One of the issues that is a bottleneck is actually streaming the data on foxglove. Therefore, you should try only streaming to a particular topic, such as /CAM_FRONT/image_rect_compressed
.
i keep getting
foxglove_1 | [foxglove_bridge-1] [WARN] [1687056080.781289199] [foxglove_bridge]: [WS] 192.168.224.1:49448: Send buffer limit reached
I think the fix is to just stream the data that we care about. So only the camera visualizations. ah yess that is a lot better
ros2 bag play ./nuscenes/NuScenes-v1.0-mini-scene-0061/NuScenes-v1.0-mini-scene-0061_0.mcap --topics /CAM_FRONT/image_rect_compressed
Umm, it still seems to slow down sometimes.

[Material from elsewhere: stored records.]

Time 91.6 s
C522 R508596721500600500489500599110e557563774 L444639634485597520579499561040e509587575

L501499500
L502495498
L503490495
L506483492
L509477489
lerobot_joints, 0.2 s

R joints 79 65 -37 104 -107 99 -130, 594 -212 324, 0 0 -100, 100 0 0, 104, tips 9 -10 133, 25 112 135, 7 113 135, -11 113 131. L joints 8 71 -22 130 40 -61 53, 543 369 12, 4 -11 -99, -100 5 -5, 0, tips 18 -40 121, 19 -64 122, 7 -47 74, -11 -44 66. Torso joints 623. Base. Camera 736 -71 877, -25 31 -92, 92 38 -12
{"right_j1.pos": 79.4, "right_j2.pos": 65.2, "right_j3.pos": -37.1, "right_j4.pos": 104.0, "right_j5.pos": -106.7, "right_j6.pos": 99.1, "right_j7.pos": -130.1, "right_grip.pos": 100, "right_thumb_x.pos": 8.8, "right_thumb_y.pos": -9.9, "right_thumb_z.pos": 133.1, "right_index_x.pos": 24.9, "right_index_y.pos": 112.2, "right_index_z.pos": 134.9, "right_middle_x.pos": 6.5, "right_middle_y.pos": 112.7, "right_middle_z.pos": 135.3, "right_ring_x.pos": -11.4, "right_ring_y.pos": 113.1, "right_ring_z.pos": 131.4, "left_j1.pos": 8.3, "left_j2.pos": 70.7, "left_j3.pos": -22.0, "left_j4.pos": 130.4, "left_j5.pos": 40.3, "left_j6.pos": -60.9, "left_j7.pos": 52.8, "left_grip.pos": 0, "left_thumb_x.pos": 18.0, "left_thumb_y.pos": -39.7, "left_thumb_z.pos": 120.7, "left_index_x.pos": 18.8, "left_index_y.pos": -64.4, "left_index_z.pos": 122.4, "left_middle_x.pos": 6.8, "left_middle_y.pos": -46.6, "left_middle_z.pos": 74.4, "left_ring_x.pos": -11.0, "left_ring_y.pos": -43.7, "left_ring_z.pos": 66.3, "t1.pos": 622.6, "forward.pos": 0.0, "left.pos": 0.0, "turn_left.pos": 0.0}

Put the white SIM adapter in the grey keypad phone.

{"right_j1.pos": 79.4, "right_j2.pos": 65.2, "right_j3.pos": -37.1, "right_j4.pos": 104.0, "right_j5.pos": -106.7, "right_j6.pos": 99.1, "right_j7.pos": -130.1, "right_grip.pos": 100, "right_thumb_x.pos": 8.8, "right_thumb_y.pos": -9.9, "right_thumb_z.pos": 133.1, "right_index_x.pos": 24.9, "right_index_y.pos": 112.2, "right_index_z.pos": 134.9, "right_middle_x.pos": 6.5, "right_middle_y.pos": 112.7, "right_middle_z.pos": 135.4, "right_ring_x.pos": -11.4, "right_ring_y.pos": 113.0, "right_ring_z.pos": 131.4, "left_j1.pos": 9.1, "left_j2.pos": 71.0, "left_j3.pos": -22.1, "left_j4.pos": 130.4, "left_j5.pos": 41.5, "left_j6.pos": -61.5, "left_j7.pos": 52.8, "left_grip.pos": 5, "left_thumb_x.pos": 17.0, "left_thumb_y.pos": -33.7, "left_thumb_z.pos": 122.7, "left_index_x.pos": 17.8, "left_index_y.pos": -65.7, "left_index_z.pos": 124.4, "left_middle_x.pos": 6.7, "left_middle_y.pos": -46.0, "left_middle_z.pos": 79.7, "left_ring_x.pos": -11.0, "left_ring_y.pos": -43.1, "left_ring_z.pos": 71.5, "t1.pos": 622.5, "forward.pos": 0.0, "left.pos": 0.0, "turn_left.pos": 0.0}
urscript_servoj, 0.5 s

ros2 topic hz annotated_img
average rate: 3.031
min: 0.216s max: 0.442s std dev: 0.11012s window: 4
average rate: 3.714
min: 0.180s max: 0.442s std dev: 0.09734s window: 9
average rate: 3.865
min: 0.180s max: 0.442s std dev: 0.08269s window: 14
average rate: 3.736
min: 0.180s max: 0.526s std dev: 0.09795s window: 18
average rate: 3.745
min: 0.180s max: 0.526s std dev: 0.09597s window: 22
average rate: 3.792
min: 0.180s max: 0.526s std dev: 0.09096s window: 27
average rate: 3.762
How fast is the data being published at?
ros2 topic hz /CAM_FRONT/image_rect_compressed
average rate: 12.856
min: 0.002s max: 0.189s std dev: 0.04910s window: 13
average rate: 12.319
min: 0.002s max: 0.189s std dev: 0.03945s window: 26
average rate: 11.894
min: 0.002s max: 0.189s std dev: 0.03897s window: 37
average rate: 11.774
min: 0.002s max: 0.189s std dev: 0.03956s window: 50
average rate: 11.815
min: 0.002s max: 0.189s std dev: 0.03963s window: 62
Yea, so the inference is still really slow.